Another feature that drew me to general practice was the more holistic health agenda, of medical, psychological and social care. So often, the reason for the back pain or the headaches isn’t because of a ‘medical’ cause but is rooted in the mental health issues of the patient or their social issues associated with work, unemployment, housing or the cost of living crisis. Needless to say, we have strong links with our social work and benefits advisor colleagues.
Working in this role and being part of an inner-city community makes me think of one of the most important aspects of providing excellence in general practice. You can know all the very latest NICE guidelines for the management of Hypertension, or other Long-Term Conditions, but unless you have the trust of your community and your patients, it’s highly likely that you wont be able to implement ‘best practice’. Only by understanding the ideas and concerns of patients can you hope to provide great ‘hypertension care’ to all those patients registered at the GP practice, including those who normally wouldn’t come for GP appointments.
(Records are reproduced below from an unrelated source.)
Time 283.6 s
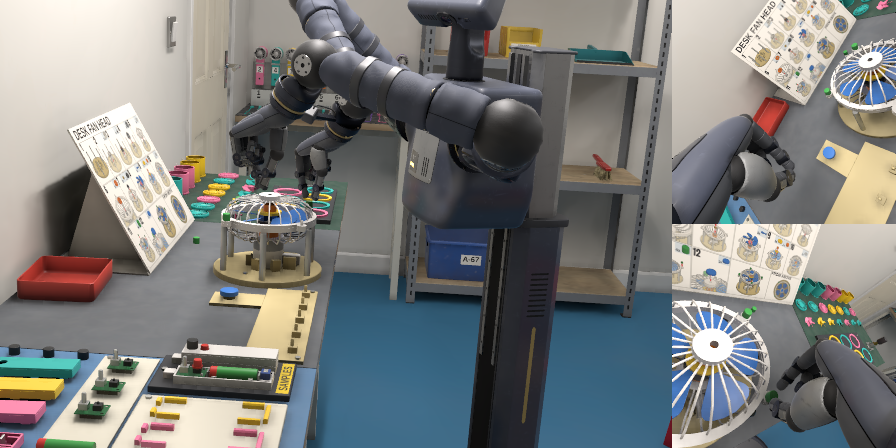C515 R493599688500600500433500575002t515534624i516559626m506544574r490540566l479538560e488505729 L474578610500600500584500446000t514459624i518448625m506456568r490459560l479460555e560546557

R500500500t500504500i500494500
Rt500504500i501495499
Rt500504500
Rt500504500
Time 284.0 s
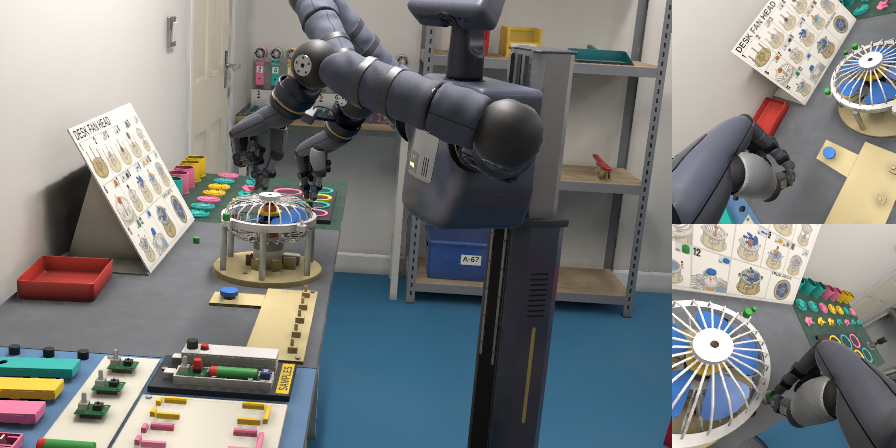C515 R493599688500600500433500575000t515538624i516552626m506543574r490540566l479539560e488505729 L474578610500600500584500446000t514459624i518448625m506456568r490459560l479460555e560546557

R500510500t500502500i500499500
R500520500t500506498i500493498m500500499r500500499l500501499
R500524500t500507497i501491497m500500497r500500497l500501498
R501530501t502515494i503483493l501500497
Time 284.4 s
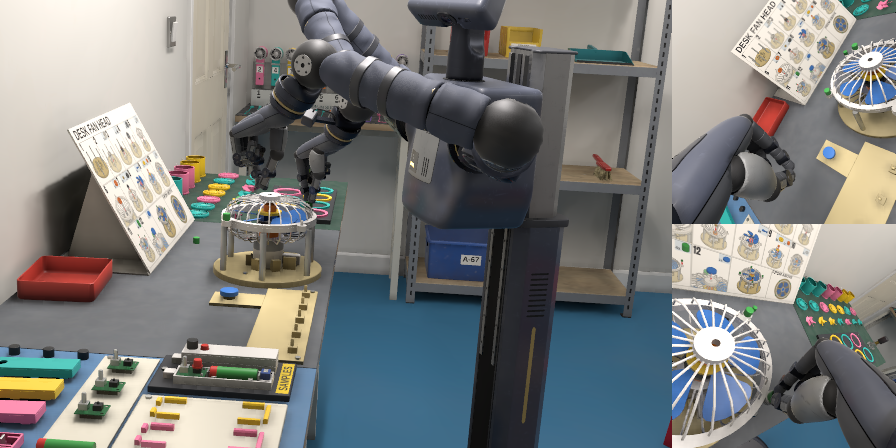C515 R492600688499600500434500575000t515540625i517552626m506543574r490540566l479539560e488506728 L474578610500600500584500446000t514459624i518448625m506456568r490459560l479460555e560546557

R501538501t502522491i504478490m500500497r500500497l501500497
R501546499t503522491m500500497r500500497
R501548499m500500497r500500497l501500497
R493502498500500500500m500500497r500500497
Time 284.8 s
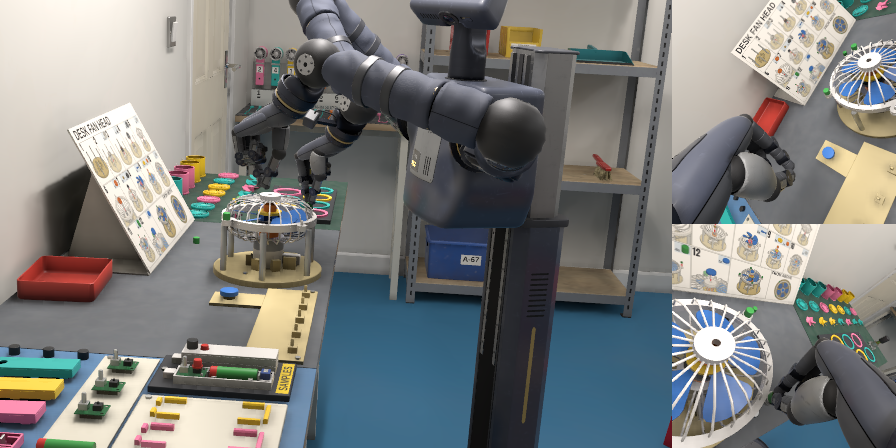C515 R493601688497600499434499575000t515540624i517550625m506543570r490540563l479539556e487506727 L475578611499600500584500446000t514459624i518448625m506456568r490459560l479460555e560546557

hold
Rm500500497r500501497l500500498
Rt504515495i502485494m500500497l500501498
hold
It was a real privilege working within an inner-city community, very rapidly learning how a deprived community’s healthcare needs were much greater than the needs in more prosperous communities, so the issue of ‘health inequalities’ was uppermost in my mind. The only problem was that without data, health inequalities are invisible. I could see in my everyday practice the huge unmet health needs of patients living in deprived communities, but I had no data to prove these increased needs.